3) Track movements: In addition to the above, movements of a specific individual can be traced using the log generated.
- Facial detection and Log generation
- User Interface and geofencing
- Analytics
In the system, the library ‘face_recognition’ recognizes and manipulates faces using dlib’s state-of-the-art face recognition built with deep learning. The facial detection process is as follows: Resize input frame of video to 1/4 size for faster face recognition processing. Using the input frame, a 2d array of bounding boxes of human faces is created using the CNN face detector. Using a GPU, this gives faster results since the GPU can process batches of images at once. From the faces extracted, we compare a list of face encodings against a candidate encoding to see if they match. If a match occurs, we get a Euclidean distance for each comparison face. The distance tells how similar the faces are. On finding familiar faces, we extract an id corresponding to the encoding and use that for further processing. The purpose of the system to recognize and identify people is coupled with tracking appropriate movements. This is achieved by creating a log for each detection made from the input video stream. Once a face is detected and identified, a new entry in the log is created using additional details. These entries in the log are created per frame per face detected. These are further used to track and generate analytics.
Fig 6.1.1.1 Facial recognition in action
Fig 6.1.1.2 Logs for all detected people
Fig 6.1.1.3 Latest logs for every unique person detected
Fig 6.1.1.4 Total visit counts
The user interface is a dashboard which is accessible by the admin and has a range of options that are offered by the system. Add or remove authorized personnel: Through the portal, admin could add certain people as authorized. These people can then be tracked using a set of special ids. If an area is made accessible to authorized people only, any intrusion can be detected. View logs: This allows the admin to establish a ground for looking at the recent movements of a subject. This would be handy in order to detect erroneous movements. Track movements: In addition to the above, movements of a specific individual can be traced using the log generated.
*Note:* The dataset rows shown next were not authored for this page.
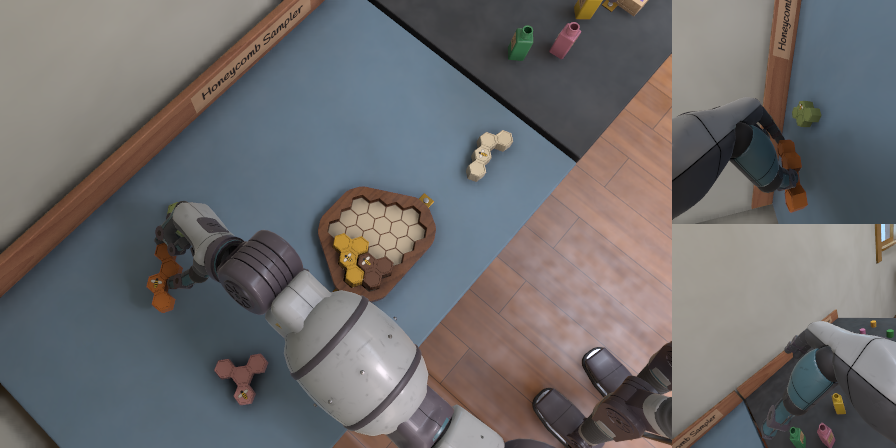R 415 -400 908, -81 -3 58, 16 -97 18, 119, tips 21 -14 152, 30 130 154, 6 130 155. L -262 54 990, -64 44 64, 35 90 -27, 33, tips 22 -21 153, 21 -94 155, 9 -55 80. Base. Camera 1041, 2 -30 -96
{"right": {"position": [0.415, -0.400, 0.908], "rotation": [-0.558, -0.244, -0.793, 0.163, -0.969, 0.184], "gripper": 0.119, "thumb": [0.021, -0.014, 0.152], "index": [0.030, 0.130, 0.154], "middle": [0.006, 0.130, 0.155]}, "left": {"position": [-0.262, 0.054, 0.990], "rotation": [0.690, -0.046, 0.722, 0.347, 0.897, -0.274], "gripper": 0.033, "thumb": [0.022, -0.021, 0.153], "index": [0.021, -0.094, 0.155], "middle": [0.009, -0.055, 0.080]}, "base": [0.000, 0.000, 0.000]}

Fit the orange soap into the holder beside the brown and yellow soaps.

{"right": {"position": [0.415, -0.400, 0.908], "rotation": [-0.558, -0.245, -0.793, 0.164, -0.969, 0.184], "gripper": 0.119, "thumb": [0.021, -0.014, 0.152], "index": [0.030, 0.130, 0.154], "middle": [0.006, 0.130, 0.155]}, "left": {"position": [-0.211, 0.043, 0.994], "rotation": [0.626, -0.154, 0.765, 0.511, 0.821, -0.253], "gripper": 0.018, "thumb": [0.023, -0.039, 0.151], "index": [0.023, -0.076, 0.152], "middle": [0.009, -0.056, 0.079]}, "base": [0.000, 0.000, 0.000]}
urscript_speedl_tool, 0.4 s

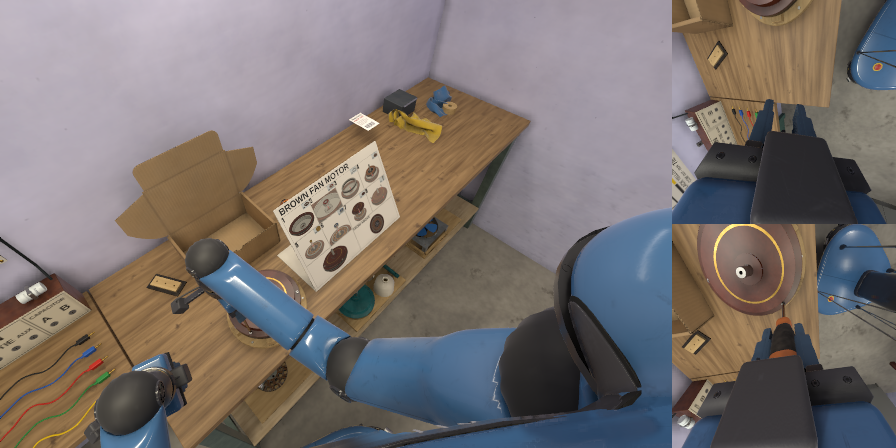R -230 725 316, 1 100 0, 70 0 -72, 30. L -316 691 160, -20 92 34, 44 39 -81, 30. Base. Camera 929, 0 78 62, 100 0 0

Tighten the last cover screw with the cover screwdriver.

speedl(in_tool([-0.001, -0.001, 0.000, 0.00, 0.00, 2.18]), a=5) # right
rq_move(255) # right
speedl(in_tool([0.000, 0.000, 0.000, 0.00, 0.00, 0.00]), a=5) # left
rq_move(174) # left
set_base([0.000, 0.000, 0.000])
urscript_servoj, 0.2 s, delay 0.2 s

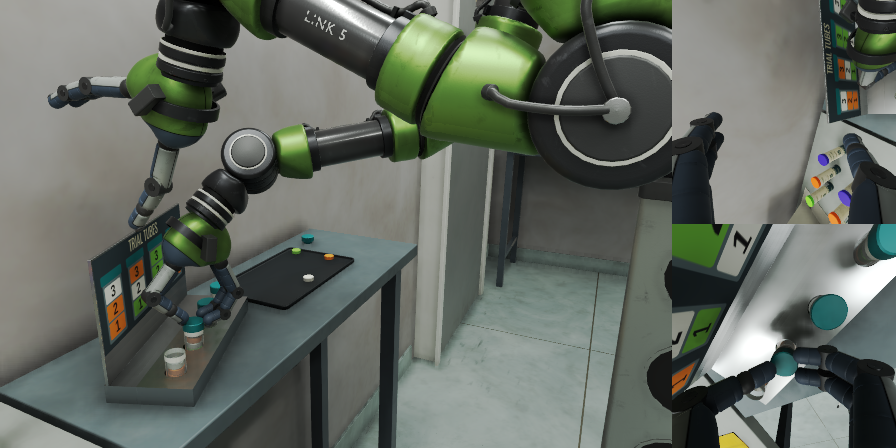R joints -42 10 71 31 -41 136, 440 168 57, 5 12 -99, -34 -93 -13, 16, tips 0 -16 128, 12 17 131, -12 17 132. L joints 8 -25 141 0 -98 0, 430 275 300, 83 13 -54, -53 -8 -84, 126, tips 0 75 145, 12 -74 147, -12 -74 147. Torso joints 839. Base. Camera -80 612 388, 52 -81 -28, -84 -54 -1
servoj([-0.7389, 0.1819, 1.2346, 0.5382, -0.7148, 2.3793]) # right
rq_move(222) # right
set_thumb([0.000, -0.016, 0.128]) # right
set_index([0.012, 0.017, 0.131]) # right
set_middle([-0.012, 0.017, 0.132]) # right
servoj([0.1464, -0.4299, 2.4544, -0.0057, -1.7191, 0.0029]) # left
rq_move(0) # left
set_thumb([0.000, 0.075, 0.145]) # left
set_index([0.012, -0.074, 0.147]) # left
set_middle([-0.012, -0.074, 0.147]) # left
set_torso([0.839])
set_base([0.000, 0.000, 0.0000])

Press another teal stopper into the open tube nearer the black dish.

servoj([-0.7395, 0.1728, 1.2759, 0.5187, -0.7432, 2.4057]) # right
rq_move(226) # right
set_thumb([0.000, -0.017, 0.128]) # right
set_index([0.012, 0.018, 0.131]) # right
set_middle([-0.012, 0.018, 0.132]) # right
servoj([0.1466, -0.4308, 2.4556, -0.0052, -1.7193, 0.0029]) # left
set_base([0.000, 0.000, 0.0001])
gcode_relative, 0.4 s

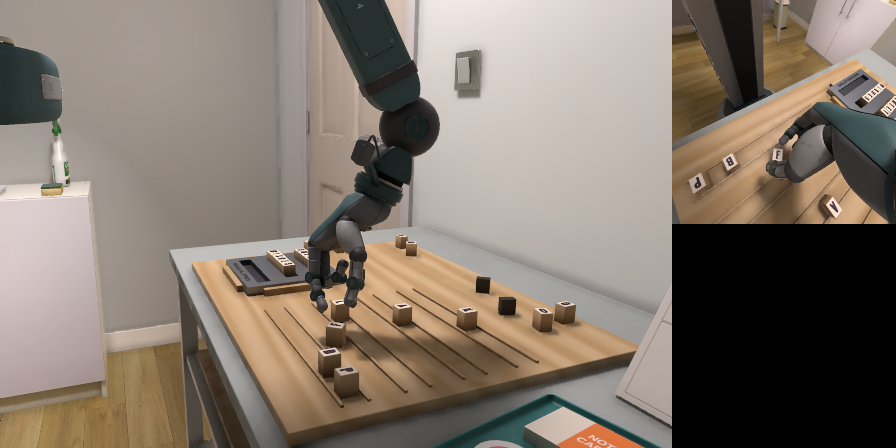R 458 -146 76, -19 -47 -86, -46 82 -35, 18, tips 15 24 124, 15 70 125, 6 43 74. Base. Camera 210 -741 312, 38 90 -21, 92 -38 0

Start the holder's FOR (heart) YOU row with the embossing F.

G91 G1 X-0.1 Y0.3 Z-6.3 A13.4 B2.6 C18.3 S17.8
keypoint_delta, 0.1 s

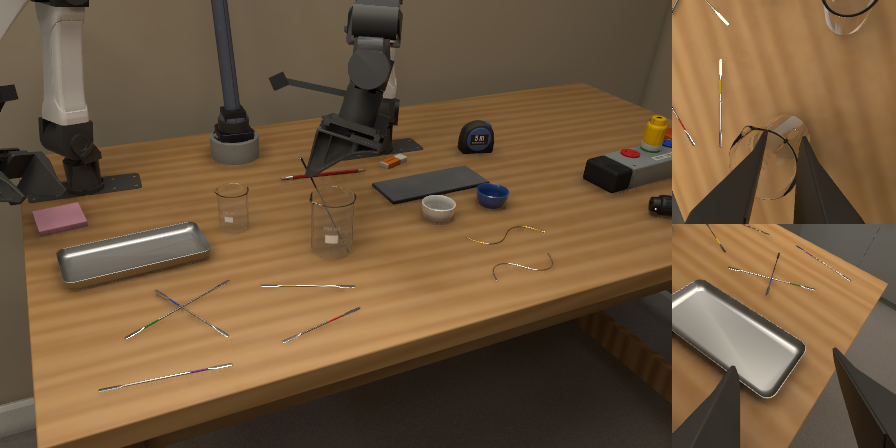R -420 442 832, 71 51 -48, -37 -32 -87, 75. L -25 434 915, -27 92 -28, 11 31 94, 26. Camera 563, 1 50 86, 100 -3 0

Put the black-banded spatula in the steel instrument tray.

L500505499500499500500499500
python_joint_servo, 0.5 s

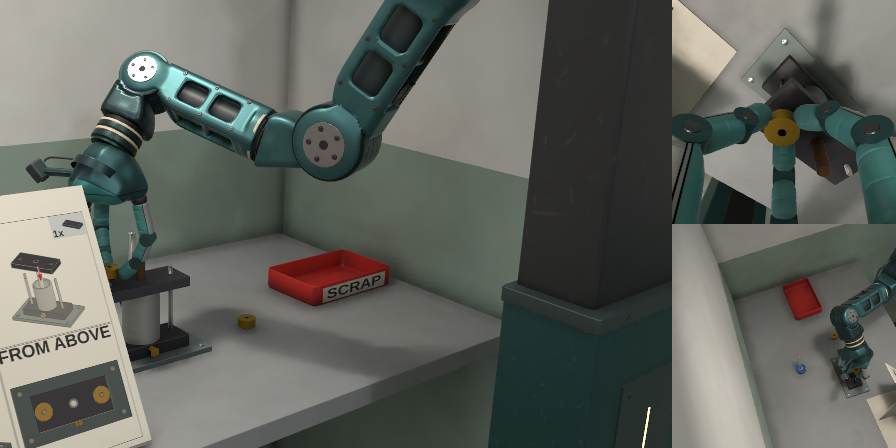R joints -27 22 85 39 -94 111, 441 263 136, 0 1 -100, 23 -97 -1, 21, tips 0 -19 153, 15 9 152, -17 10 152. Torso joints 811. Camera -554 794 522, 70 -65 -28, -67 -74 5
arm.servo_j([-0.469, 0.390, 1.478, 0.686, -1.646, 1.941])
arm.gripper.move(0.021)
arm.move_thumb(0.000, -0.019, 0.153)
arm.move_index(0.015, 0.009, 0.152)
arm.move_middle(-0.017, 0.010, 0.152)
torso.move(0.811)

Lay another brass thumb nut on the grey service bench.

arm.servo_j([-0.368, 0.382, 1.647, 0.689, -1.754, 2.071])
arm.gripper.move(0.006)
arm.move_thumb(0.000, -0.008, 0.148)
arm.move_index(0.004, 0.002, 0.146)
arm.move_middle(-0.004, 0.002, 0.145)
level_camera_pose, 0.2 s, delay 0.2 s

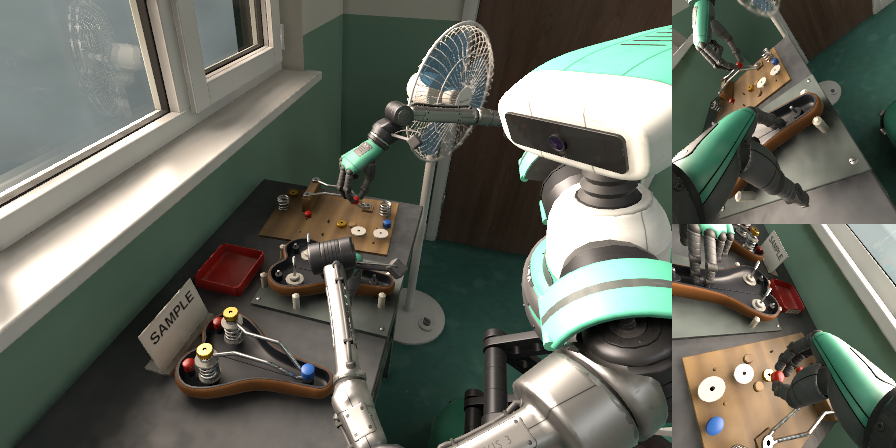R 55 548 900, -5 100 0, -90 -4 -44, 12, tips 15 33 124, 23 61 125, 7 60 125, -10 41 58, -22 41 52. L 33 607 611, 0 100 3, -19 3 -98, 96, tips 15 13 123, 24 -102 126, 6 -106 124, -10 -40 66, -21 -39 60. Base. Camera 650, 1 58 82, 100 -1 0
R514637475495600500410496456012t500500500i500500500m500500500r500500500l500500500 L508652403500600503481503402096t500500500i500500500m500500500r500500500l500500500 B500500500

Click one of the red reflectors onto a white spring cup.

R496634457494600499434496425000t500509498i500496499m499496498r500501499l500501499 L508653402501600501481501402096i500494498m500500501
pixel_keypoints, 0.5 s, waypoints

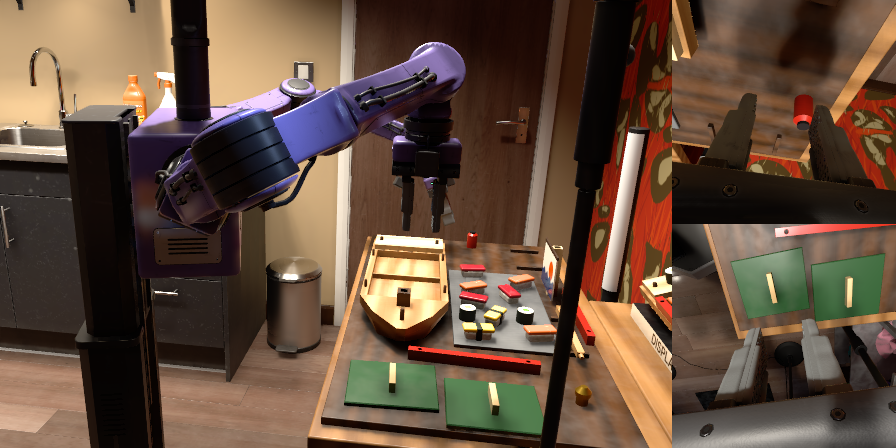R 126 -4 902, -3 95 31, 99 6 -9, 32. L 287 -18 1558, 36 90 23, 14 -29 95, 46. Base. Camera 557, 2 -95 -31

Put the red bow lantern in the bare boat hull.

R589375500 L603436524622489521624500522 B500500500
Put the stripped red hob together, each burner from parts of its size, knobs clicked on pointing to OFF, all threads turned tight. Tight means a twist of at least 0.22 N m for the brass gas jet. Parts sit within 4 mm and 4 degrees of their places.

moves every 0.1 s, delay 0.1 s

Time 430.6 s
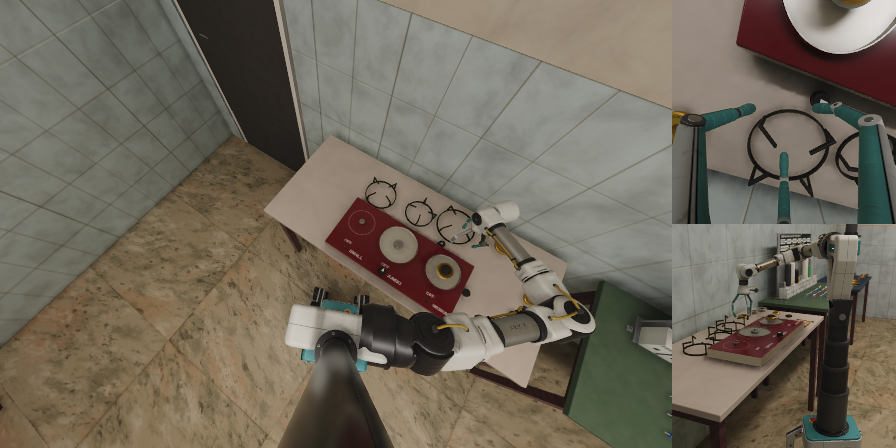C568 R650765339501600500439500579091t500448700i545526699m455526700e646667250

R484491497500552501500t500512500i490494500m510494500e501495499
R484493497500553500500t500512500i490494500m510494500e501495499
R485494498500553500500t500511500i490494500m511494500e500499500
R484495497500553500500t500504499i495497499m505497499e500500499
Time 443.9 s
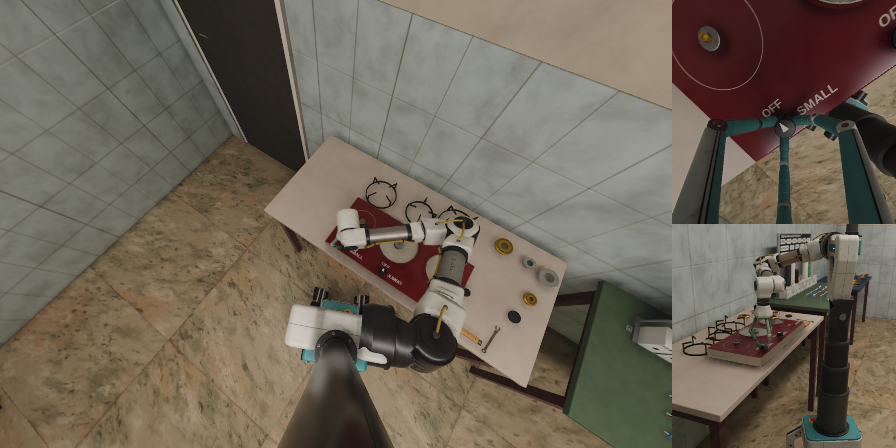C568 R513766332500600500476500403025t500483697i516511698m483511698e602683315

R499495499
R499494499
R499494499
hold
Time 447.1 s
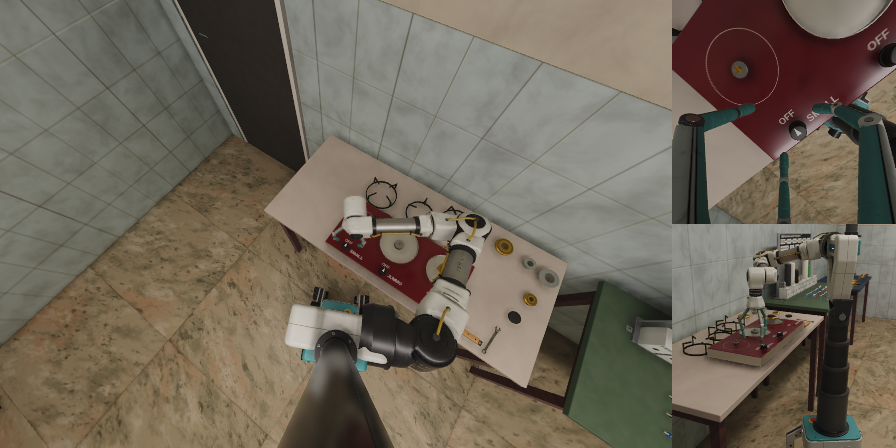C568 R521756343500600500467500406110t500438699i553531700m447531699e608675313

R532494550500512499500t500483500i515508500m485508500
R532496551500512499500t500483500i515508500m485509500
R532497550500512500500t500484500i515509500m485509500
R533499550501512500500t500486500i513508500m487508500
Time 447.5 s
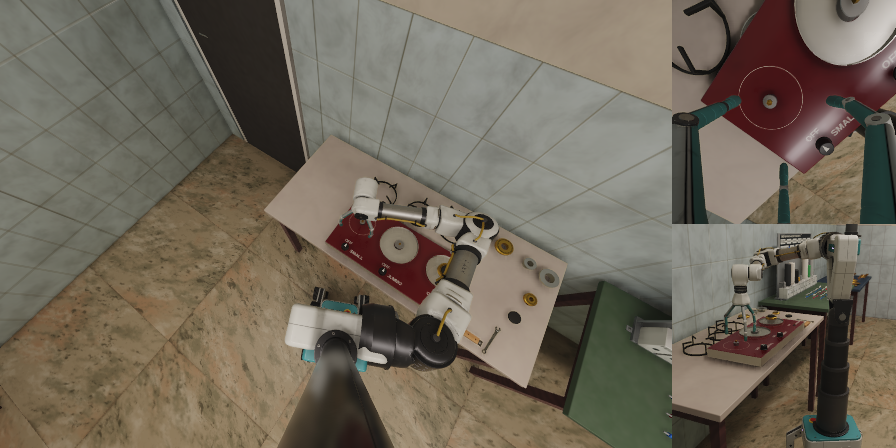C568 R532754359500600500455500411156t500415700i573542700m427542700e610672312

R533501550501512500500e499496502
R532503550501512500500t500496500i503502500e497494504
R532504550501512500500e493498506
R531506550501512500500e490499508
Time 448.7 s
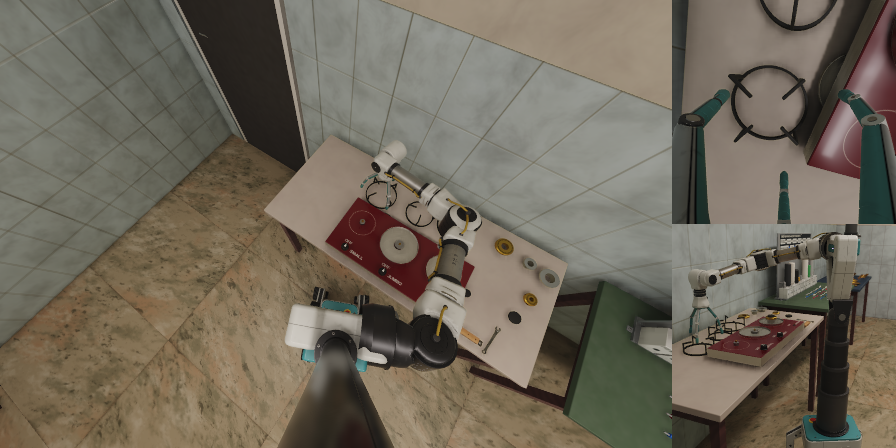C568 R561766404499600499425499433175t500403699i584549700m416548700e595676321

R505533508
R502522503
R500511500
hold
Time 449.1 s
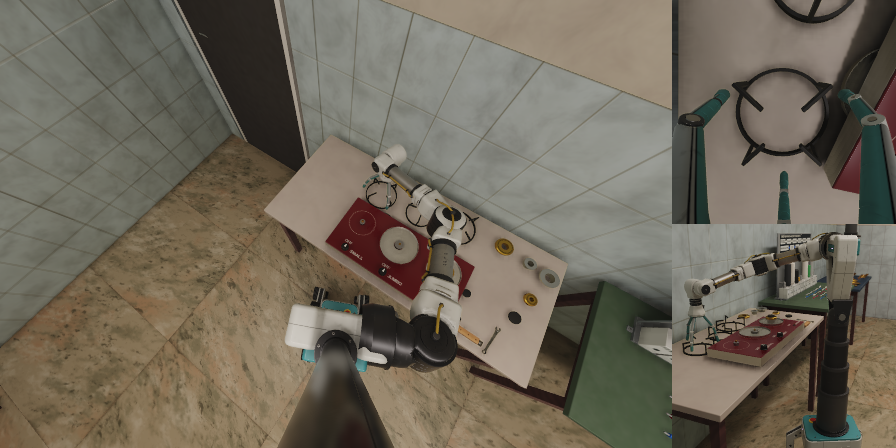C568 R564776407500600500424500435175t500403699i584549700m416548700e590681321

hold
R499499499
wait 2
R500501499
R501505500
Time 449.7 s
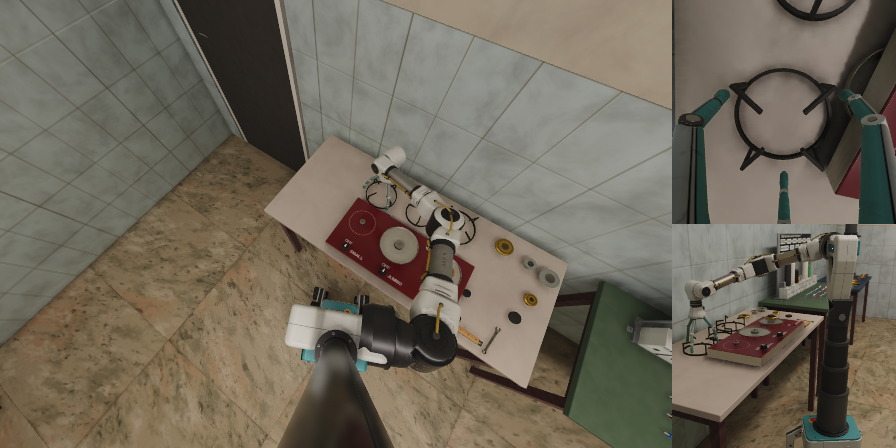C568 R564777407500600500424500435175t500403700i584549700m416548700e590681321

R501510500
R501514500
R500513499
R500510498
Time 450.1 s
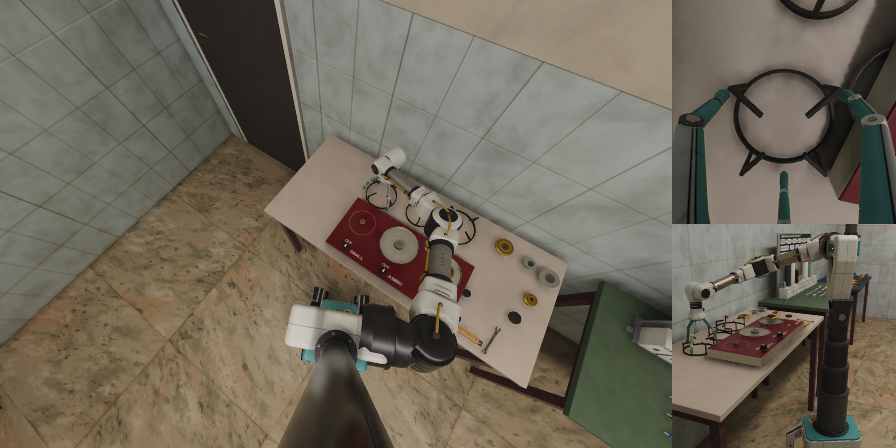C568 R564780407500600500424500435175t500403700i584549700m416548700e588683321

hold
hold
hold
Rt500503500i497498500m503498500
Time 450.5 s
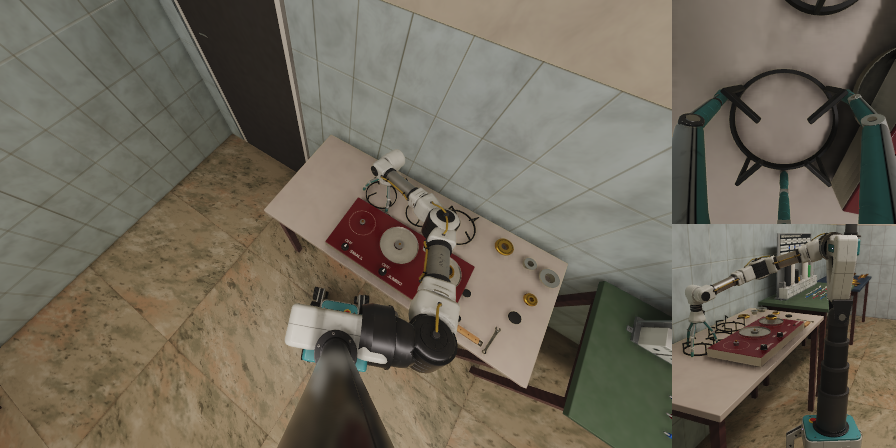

A geofence is a virtual perimeter for a real-world geographic area. It could be dynamically generated—as in a radius around a point location, or a geo-fence can be a predefined set of boundaries.
This system can execute various analytics that are cumbersome otherwise. These include performing a real time head count, identifying common movement patterns, heat maps, generating statistics w.r.t time and location per head, detailed analysis of traffic flow etc.